PH.D DEFENCE - PUBLIC SEMINAR

Machine Learning Algorithms for the Identification of Cancer Cells Using Gene Expression Data

Speaker
Mr Egor Revkov
Advisor
Dr Ken Sung Wing Kin, Professor, School of Computing
Dr Anders Jacobsen Skanderup, Adjunct Associate Professor, School of Computing


17 Jan 2023 Tuesday, 02:00 PM to 03:30 PM

MR3, COM2-02-26

ABSTRACT:

Cancer is one of the leading causes of death worldwide. Developing new computational techniques to understand cancer is one of the foremost research priorities. One of the actively researched subjects in cancer biology is the topic of tumor microenvironment - the study of the cellular composition of the tumor tissue and the interactions of the cells within it. In this thesis, we study and develop computational methods capable of providing high-level information about the cellular composition of the tumor microenvironment. Specifically, we develop a novel regression method for predicting tumor purity (proportion of cancer cells in a sample) from bulk gene expression data, benchmark it against existing methods, and extensively explore related validation strategies, and applications, as well as potential extensions of the approach.
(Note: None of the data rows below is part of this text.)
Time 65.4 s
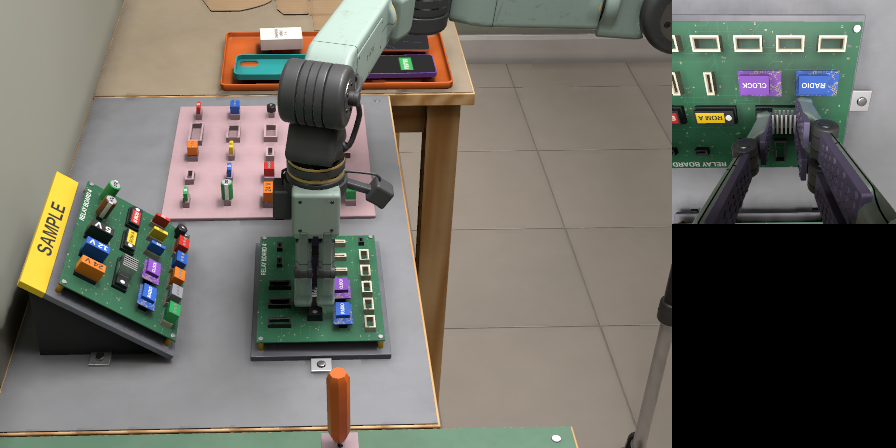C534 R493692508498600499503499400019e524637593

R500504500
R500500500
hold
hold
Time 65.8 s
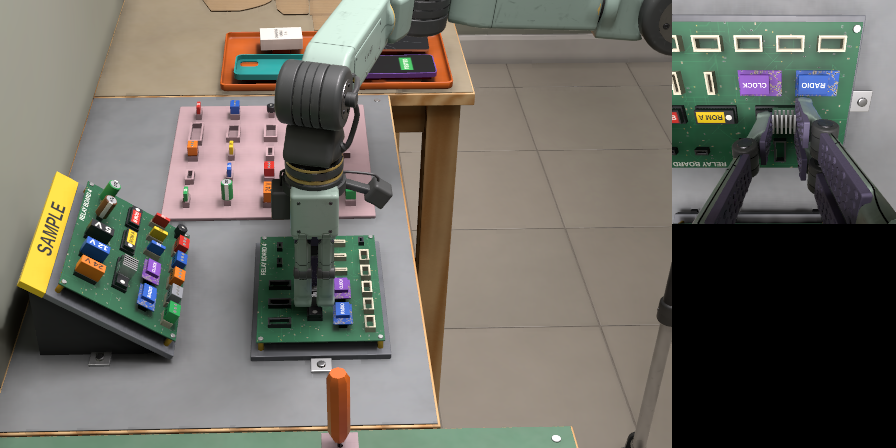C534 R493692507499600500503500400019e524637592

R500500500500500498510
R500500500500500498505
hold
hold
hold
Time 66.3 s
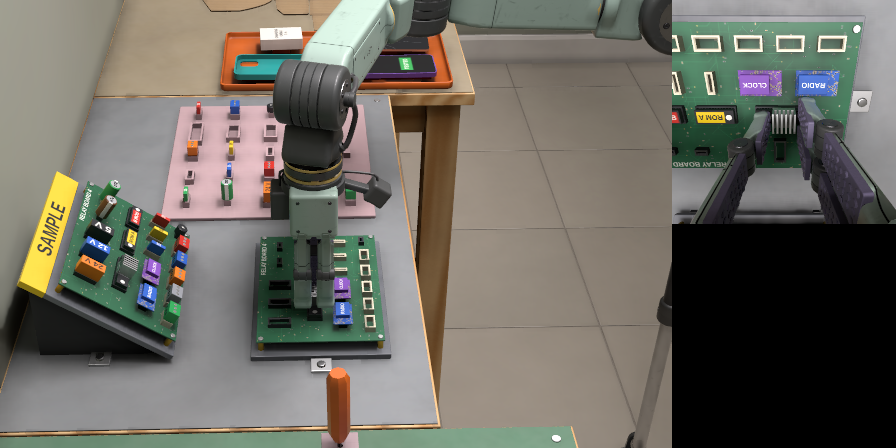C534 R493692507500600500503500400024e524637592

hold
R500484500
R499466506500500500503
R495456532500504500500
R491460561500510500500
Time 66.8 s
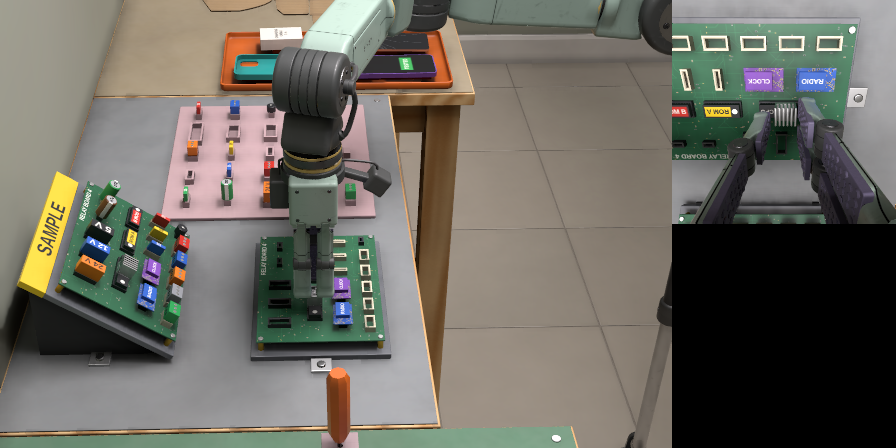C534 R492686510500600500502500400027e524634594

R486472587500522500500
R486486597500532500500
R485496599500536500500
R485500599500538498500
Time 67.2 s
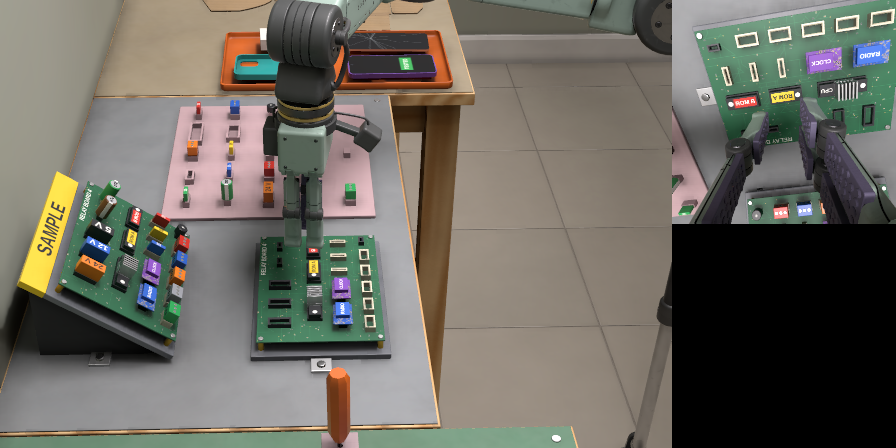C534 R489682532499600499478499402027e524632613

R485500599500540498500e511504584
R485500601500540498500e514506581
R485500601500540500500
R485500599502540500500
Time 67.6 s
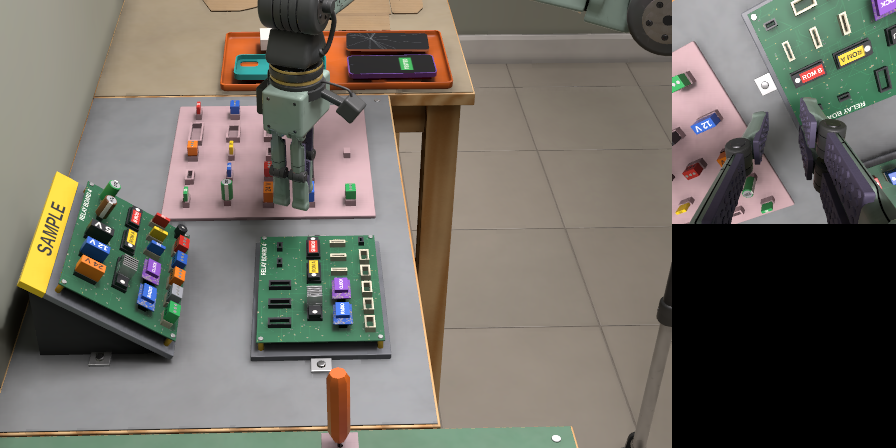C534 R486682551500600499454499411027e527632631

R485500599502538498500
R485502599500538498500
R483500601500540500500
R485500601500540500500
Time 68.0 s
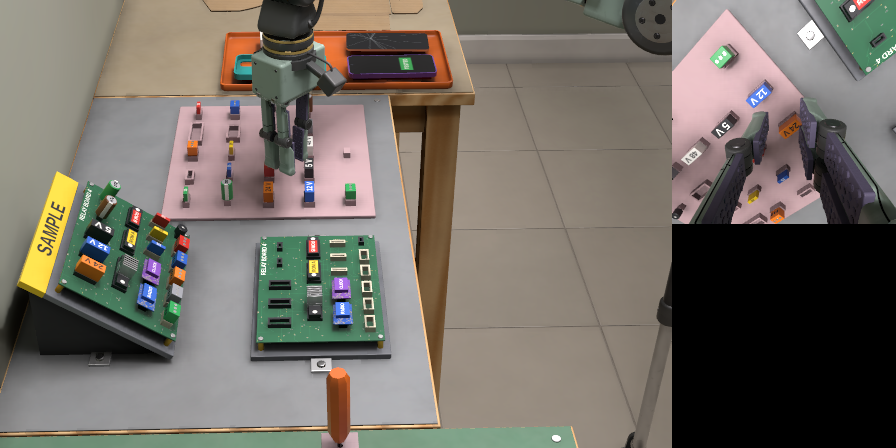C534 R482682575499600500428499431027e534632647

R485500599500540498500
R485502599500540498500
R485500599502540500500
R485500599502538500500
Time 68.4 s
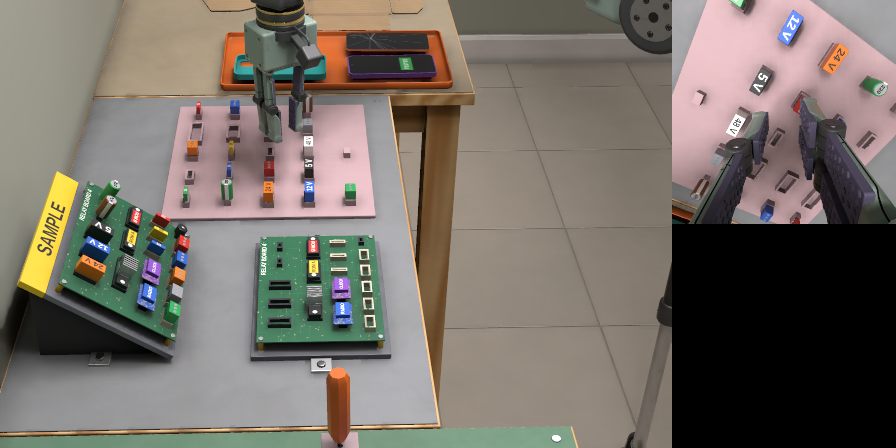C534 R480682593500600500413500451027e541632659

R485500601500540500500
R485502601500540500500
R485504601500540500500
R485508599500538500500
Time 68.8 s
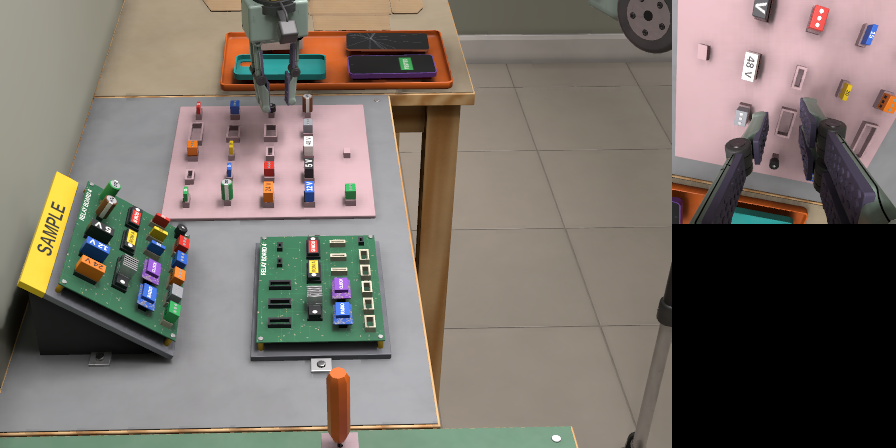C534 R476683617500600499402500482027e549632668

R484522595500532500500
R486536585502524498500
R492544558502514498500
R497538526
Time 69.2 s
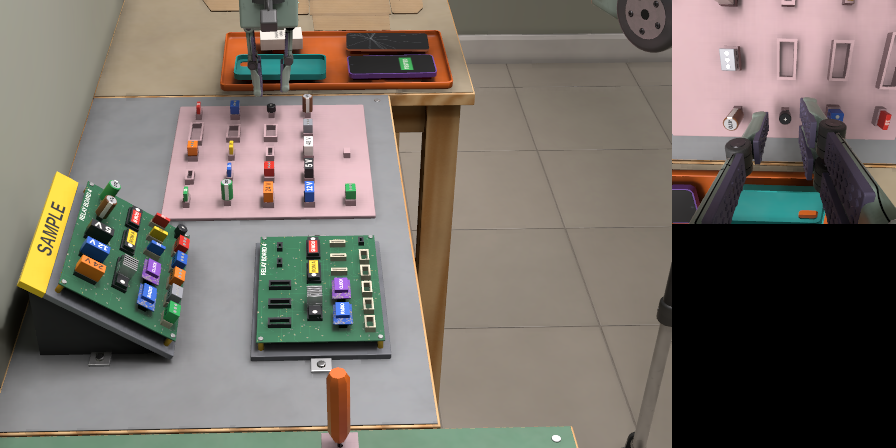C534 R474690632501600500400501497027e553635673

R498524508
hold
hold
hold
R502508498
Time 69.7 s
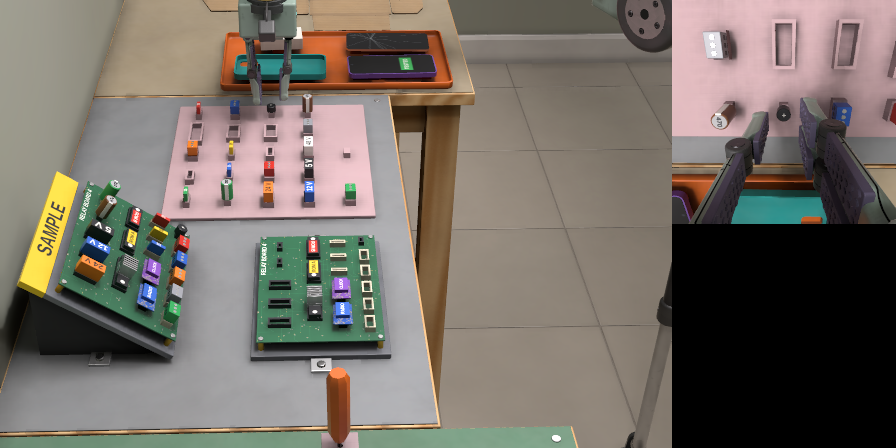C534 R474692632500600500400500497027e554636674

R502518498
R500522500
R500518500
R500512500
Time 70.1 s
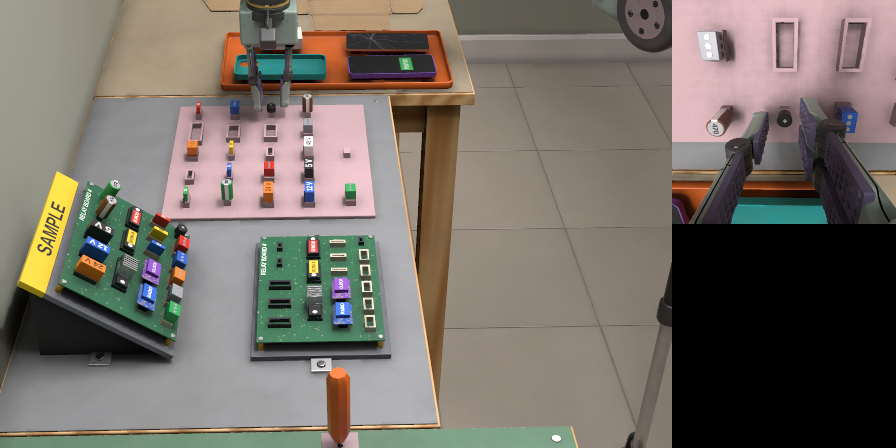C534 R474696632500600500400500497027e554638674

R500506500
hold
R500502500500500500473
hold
On the highest level of complexity, tumors are heterogeneous masses composed of malignant (cancer) and non-malignant cells. Variation in tumor purity can both confound integrative analysis and enable studies of tumor heterogeneity. In this thesis, we develop and validate a machine learning-based method for accurate pan-cancer tumor PURity Estimation from gene Expression data - PUREE. PUREE, which uses a weakly supervised learning approach to infer tumor purity from a tumor gene expression profile was trained on gene expression data and genomic consensus purity estimates from approximately 8000 solid tumor samples and validated on several additional independent datasets. PUREE is able to predict purity with high accuracy across distinct solid tumor types and generalize to tumor samples from unseen tumor types and cohorts. Gene features of PUREE were further validated using single-cell RNA-seq data from distinct tumor types. In a comprehensive benchmark, PUREE outperformed existing transcriptome-based purity estimation approaches. Overall, we demonstrate that PUREE is a highly accurate and versatile method for estimating tumor purity and interrogating tumor heterogeneity from bulk tumor gene expression data.

Furthermore, we demonstrate how PUREE can be applied to microarray gene expression data, and how it can be modified further into a compact lab assay-based purity prediction method. We further explore how a method for identifying cancer cells from single-cell RNA-seq data can be constructed using machine learning techniques and how the feature set of PUREE can be used to potentially improve its performance.

In summary, in this thesis, we provide the necessary background for the topic of tumor microenvironment research and the computational techniques that are suitable for dissecting its complexity. We show how we created and validated a novel machine learning method to identify the proportions of cancer cells in tumor tissues using bulk gene expression data. We additionally show how to build machine learning models for identifying cancer cells using single-cell gene expression data, and how the feature set identified by the bulk gene expression-based method can be used in that task as well. We discuss the application of our approaches and provide an overview of future directions for similar work.